Summary: Housing loans come with interest rates applied by lenders. The interest rate for your housing loan will depend on your salary, job stability, credit score, property value, and other factors.
Are you looking to purchase a home but don’t have the required funds in your savings account? Luckily, you can apply for a housing loan and fulfil your dream of buying a house in India.
But before taking a home loan, you must consider a few factors which might influence your financial well-being.
The interest rate is the first to consider when applying for a housing loan. It can directly affect the housing loan EMI amount in India. Therefore, you must choose the right lender with an affordable home loan interest rate today for the housing loan.
Read on to learn more about the factors influencing the home loan interest rate and EMI.
5 Factors That Influence Home Loan Interest Rates and EMI
Below are the five main factors that influence the interest rates and EMI of home loans.
Your CIBIL or credit score will decide the interest rate for the housing loan. Your credit score represents creditworthiness, an essential factor for loan providers. Housing loan providers cannot give loans to applicants with poor credit scores.
When the credit score is low, it means the applicant hasn’t been paying attention to past EMIs. The same can happen with the housing loan, as the applicant might default on loan repayment.
To remove the credit risk, housing loan providers increase the interest rate for the housing loan. If your credit score is 700 or above, you can get a better interest rate for a housing loan.
Property’s Market Value
When you apply for a housing loan, the lending party will analyse the house’s market value. When the property is in a prime/urban location, its resale value will be high.

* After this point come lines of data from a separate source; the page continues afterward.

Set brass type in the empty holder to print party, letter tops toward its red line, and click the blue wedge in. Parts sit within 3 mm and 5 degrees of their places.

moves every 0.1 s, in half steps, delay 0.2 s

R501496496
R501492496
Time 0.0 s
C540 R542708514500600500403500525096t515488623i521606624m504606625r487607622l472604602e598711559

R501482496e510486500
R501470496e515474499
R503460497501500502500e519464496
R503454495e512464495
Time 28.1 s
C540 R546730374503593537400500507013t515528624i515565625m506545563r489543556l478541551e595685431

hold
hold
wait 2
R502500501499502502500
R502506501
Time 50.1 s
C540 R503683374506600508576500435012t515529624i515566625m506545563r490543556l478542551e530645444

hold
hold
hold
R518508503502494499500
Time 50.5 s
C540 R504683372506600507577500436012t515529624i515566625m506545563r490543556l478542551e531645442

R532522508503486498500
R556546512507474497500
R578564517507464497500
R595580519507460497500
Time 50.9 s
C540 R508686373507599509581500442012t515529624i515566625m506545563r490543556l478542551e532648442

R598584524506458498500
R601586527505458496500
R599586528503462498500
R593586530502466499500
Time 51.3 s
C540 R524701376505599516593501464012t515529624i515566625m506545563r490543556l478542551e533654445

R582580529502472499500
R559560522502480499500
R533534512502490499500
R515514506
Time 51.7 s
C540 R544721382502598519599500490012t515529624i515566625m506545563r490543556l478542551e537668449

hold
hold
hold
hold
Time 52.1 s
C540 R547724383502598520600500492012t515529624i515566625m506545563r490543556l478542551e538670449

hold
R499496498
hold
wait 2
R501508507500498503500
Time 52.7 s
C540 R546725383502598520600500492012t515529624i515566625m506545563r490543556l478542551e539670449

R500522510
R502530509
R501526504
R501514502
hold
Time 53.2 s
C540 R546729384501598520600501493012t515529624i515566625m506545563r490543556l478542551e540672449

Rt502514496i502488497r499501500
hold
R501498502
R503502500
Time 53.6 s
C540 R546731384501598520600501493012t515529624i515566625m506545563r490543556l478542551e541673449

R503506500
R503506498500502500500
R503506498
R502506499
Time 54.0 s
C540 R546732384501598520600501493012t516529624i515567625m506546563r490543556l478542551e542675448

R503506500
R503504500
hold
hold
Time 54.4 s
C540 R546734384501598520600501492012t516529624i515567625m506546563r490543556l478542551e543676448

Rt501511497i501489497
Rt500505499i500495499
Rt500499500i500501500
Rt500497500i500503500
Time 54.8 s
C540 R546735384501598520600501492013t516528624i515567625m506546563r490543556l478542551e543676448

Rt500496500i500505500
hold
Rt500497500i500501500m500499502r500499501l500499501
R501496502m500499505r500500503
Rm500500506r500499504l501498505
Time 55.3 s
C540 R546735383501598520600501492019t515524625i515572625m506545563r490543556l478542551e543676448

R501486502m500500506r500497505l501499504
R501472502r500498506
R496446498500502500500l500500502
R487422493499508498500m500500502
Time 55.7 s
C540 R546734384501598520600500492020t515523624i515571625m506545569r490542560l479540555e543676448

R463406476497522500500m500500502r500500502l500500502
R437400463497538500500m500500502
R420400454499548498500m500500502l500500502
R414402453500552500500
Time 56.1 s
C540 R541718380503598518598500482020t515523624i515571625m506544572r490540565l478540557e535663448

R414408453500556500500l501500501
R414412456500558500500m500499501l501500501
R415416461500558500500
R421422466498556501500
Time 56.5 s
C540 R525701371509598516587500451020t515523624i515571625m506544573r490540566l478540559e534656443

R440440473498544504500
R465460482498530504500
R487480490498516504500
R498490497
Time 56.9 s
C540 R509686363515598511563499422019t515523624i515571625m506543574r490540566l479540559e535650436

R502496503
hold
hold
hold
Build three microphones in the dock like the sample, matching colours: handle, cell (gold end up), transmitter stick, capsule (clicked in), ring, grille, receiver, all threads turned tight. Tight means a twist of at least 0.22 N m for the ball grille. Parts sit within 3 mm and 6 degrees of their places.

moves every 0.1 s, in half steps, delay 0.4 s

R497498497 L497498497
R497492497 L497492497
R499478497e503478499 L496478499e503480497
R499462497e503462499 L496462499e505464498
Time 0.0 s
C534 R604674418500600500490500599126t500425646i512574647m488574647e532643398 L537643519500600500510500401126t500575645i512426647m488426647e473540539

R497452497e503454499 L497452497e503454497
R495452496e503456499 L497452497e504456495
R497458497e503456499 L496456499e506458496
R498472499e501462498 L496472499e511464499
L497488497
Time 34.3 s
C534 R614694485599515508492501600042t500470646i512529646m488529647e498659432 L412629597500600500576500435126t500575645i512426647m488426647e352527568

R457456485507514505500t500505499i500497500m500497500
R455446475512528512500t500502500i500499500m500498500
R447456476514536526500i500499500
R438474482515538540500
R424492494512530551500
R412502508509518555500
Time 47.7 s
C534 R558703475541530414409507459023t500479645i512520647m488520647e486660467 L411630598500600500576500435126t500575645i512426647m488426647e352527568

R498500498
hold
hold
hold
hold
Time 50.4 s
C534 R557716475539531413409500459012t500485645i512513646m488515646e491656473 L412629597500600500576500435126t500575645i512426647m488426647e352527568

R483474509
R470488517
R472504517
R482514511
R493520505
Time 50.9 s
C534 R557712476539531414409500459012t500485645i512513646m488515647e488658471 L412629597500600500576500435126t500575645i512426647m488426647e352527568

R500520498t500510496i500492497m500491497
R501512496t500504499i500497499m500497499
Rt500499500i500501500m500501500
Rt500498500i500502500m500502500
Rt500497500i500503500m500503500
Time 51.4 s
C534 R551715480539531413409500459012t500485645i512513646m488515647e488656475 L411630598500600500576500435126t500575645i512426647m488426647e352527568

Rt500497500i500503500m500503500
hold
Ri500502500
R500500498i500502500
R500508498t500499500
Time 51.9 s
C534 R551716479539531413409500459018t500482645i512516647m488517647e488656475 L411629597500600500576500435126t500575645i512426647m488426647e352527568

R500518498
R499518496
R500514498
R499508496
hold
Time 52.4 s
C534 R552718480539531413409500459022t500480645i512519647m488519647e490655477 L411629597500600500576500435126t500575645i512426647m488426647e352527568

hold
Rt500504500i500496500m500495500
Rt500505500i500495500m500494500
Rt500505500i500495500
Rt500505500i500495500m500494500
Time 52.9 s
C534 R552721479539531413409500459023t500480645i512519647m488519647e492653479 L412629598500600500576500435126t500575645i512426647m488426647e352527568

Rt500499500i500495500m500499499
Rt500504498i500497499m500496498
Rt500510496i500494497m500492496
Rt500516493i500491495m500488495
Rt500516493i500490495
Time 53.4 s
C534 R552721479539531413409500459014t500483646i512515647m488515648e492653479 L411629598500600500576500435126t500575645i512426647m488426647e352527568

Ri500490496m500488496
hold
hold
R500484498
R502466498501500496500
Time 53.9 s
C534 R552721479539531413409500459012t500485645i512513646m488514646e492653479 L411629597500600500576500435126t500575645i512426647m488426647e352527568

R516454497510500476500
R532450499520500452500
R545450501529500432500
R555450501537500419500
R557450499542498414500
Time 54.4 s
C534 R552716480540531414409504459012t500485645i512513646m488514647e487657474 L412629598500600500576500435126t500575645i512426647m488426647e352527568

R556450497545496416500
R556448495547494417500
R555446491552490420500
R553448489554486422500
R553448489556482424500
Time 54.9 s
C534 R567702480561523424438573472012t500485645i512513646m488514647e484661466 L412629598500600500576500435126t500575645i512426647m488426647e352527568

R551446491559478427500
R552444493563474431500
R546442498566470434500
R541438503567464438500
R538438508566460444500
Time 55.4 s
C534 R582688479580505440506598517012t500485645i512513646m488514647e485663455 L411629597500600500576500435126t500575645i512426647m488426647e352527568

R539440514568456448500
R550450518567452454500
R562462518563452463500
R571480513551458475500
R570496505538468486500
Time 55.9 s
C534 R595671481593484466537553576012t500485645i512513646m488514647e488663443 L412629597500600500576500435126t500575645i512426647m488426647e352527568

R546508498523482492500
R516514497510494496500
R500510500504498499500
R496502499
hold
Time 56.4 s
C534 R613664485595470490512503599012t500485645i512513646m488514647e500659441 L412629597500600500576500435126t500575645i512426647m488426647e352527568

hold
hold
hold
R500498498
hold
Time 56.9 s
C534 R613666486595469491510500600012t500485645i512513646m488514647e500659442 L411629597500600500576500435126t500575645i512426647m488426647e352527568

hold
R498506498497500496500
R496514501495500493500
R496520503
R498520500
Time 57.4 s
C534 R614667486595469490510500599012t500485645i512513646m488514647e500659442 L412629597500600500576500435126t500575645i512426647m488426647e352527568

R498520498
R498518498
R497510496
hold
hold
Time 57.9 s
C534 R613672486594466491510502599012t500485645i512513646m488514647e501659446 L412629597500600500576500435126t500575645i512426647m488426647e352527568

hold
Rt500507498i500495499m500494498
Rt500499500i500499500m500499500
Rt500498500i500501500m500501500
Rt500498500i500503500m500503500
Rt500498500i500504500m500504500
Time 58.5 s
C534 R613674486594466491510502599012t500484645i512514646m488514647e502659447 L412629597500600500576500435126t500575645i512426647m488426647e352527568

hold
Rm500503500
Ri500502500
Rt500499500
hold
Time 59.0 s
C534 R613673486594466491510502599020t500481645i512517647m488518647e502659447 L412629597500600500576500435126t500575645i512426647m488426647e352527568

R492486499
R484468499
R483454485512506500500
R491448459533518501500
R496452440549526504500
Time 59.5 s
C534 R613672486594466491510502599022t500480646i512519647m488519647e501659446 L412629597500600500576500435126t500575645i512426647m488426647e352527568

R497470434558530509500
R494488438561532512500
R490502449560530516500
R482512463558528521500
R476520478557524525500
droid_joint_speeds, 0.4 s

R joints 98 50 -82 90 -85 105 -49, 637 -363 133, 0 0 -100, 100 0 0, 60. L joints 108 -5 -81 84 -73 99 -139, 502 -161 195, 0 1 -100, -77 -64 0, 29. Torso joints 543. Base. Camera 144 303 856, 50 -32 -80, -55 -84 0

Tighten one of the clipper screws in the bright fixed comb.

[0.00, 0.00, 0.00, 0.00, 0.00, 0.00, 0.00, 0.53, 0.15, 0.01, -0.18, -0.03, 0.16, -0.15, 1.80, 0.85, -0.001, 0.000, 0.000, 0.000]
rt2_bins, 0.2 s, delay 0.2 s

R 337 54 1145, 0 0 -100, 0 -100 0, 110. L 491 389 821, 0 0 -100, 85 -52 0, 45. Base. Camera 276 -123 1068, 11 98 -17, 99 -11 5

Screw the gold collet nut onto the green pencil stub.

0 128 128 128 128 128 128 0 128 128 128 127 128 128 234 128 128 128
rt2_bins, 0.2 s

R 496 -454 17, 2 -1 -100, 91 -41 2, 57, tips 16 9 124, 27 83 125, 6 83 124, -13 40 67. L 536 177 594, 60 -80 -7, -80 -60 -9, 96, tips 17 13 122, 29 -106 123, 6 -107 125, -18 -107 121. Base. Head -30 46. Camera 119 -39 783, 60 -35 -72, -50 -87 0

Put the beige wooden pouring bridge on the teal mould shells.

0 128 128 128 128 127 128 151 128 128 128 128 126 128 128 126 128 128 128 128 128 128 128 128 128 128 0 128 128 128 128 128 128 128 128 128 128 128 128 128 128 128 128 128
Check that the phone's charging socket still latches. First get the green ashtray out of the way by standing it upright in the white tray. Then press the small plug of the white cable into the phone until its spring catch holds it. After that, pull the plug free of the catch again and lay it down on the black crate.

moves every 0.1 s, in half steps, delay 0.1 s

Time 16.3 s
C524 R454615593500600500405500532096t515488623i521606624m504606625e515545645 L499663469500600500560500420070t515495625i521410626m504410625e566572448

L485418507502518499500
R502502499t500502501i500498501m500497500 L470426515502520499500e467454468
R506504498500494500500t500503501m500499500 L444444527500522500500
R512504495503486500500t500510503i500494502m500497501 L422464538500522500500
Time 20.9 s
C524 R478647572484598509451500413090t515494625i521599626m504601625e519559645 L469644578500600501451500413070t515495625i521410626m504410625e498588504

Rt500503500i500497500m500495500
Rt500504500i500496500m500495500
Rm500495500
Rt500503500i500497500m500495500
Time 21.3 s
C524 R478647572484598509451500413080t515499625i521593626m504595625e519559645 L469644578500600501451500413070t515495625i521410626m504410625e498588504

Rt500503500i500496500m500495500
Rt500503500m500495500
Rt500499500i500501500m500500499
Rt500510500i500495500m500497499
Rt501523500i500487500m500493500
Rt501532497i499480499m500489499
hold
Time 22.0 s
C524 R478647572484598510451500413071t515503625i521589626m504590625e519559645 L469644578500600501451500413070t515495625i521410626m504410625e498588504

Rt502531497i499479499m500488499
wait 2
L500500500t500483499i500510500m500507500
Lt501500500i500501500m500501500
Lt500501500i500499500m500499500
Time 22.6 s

On the other hand, the resale value of a property in a remote location might be low. For the same rationale, housing loan providers apply low interest when your property is in a good locality.
The lender will send representatives to calculate the accurate price of the property before giving you a housing loan.
Occupation and Income
Do you have a stable income or job in India? What is your in-hand monthly salary after all the deductions? These questions will be asked by the housing loan provider while processing your loan application.
If you don’t have a stable job or income, you might fail to pay housing loan EMIs timely. In such a case, the housing loan provider will apply a high interest to cover the associated credit risk.
Even if home loan interest rates today are low, you will have to pay more with an unstable job or income.
The Repayment Term of The Loan
While applying for a housing loan, you will be allowed to choose your repayment term.
Usually, lenders tend to apply low interest on a short repayment term for the housing loan. Since lenders will get their money back quickly with a shorter repayment tenure, they suspect a low credit risk.
However, lenders suspect a credit risk when the repayment term is longer. You can use the online EMI calculator for home loans to understand the dependence of EMI amount on the repayment tenure.
MCLR Decided by The RBI
The RBI determines MCLR (Marginal Cost of Funds-Based Lending Rate) for lenders in India. It is the lowest rate that can be used by lenders in the country for loans and was introduced in 2016 in order to improve the transmission of policy rate changes to the lending rates offered by lenders.
So, if you have a stable income and a good credit score, you might get the lowest interest rate for a housing loan.
In a Nutshell
It is critical to assess the interest rates of different housing loan providers. When the interest rate is low, you will pay less amount to the lender. This will reduce the overall cost of borrowing funds and your EMIs and lessen the financial burden each month.
Follow this guide and apply for a home loan with a low interest rate today!